They’d colonized the reservoir around the time Greg moved into his chalet on the shore, seeding and harvesting their gene-tailored water-fruit. Their only concession to the convulsions of the PSP years was to store Greg’s military gear for him, and, very occasionally, provide sanctuary for an activist on the run from the People’s Constables.

“I’ll be back tomorrow,” Greg told Nicole as he climbed into his ancient rowing boat. When the neurohormone hangover had gone, when the memory of Edwards had faded, when he felt human again.

She untied the pannier and tossed it into the boat after him. “Sure, Greg. Take care.”

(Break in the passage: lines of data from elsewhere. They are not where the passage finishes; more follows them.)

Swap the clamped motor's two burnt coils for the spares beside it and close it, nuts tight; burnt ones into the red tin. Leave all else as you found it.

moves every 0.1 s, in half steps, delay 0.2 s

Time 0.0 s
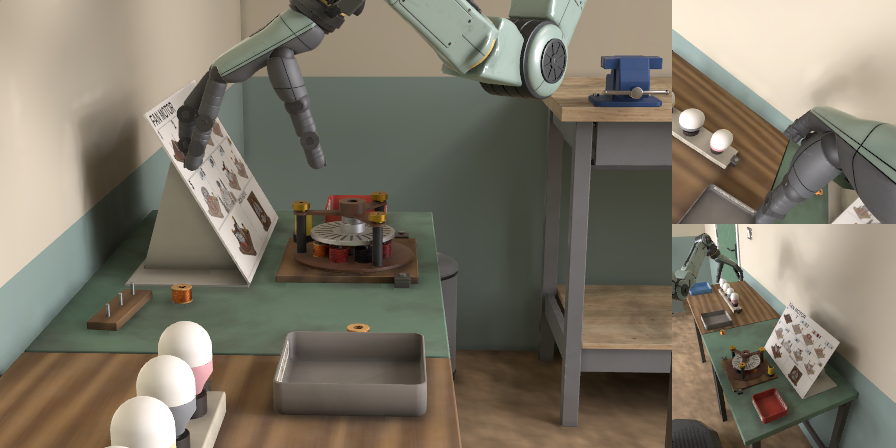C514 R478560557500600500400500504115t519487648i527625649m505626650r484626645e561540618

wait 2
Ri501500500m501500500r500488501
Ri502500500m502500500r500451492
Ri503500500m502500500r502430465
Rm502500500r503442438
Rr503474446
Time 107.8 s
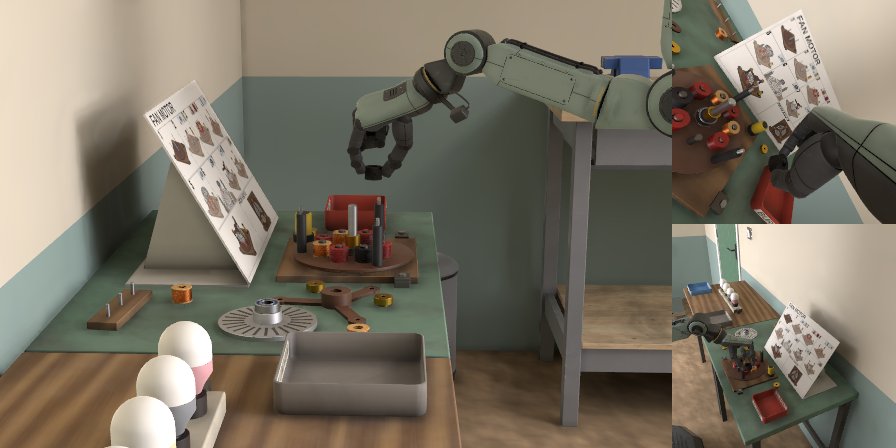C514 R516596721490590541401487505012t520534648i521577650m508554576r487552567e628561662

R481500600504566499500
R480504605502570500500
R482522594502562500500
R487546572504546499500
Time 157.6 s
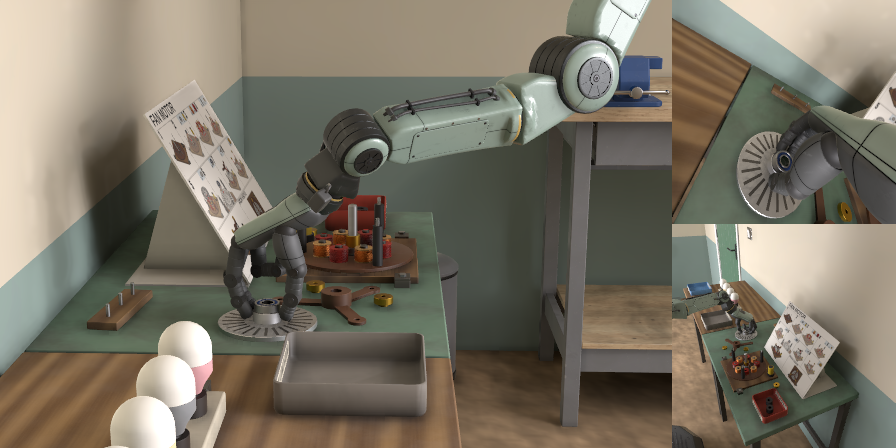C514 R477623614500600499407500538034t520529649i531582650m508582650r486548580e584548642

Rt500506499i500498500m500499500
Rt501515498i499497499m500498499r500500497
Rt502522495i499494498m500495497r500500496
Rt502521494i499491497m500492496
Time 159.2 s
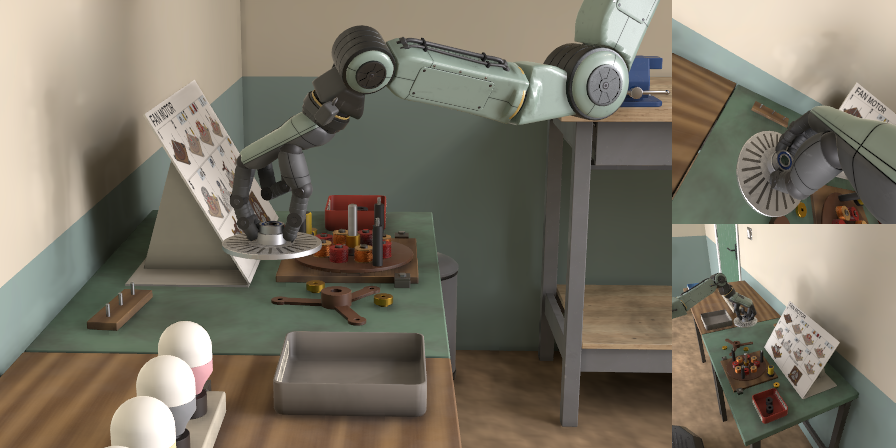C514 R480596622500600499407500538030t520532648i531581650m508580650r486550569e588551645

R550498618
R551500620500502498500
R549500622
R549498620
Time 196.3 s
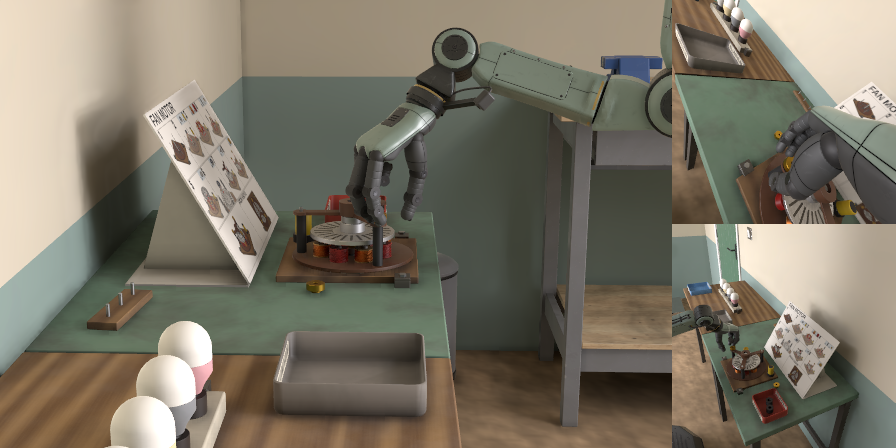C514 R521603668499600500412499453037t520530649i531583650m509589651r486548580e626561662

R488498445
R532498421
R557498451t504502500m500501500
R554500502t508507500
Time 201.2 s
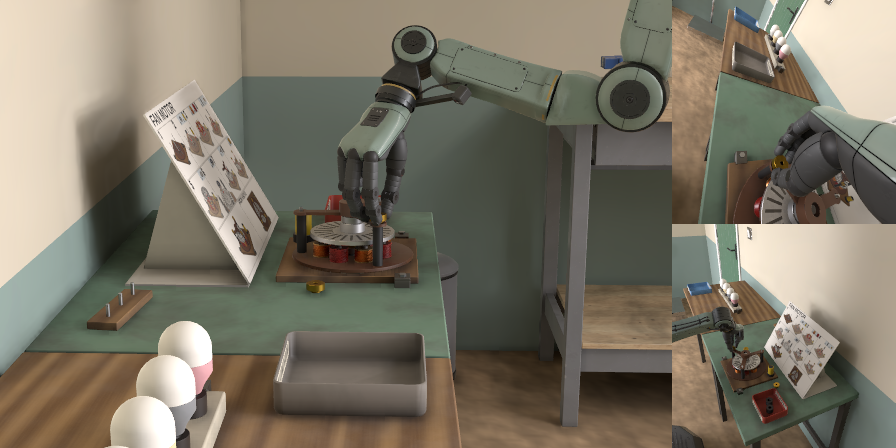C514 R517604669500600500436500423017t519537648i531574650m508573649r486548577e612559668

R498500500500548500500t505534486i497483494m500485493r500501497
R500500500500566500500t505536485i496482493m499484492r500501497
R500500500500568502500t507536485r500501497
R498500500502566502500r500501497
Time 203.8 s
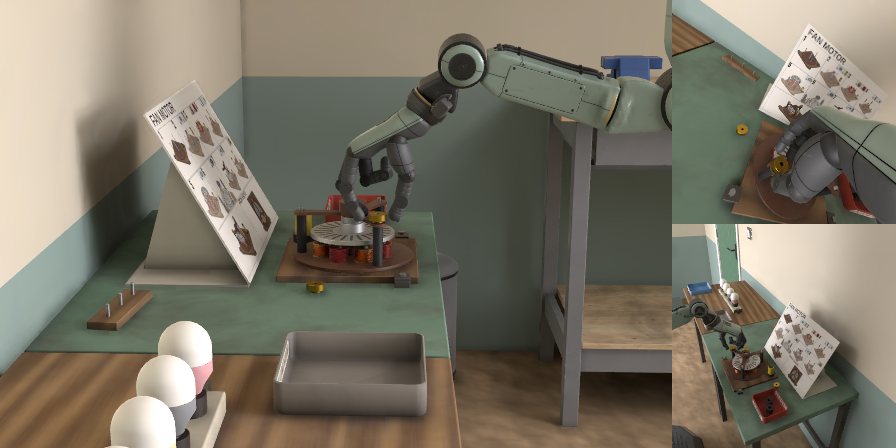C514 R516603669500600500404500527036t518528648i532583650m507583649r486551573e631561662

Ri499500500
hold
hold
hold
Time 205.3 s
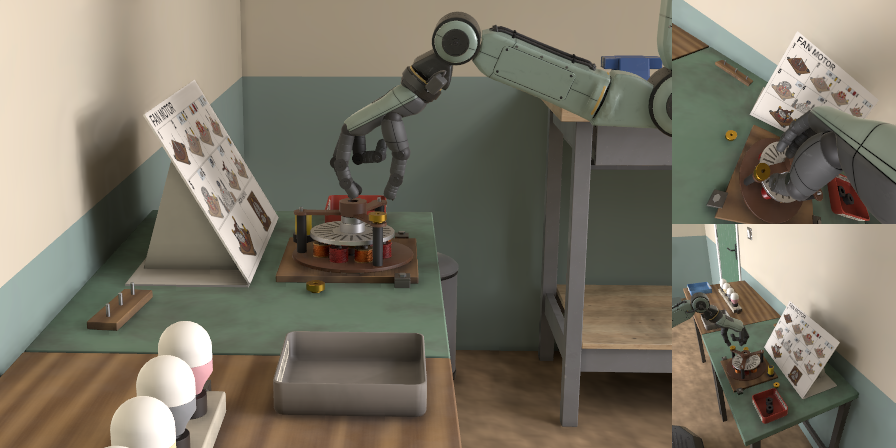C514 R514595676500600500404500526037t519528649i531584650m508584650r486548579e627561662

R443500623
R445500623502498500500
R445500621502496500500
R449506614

Back on land he headed for the pub to forget the kill, The Army had taught him how to handle that as well. How to suspend human feelings in combat, to refuse the blame for all the deaths, the pain, suffering, horror. Greg had never woken screaming like others in the regiment had.

He knew what he needed, the release which came from drink and women, gluttoning out, sluicing away the memory of Edwards in a wash of basement-level normality.

He had a good feeling as he walked into the Wheatsheaf at Edith Weston; esper intuition or old-fashioned instinct, it didn’t matter which, the result was the same. Static-charged anticipation. He opened the taproom door grinning.

The Wheatsheaf’s landlord, Angus, had come up trumps; his new barmaid was a tall, strapping lass, twenty years old with a heart-shaped face, wearing her thick red hair combed back from her forehead. She was dressed in a long navy-blue skirt and purple cap-sleeve T-shirt. A deep scoop neck showed off the heavily freckled slope of her large breasts to perfection.

Eleanor Broady. Greg stored the name as she pulled him a pint of Ruddles County, topping it with a shot of Angus’s home-made whisky. It lasted longer that way, he couldn’t afford to knock back pints all night.

Greg sat back and admired her in the guttering light of the oil lamps.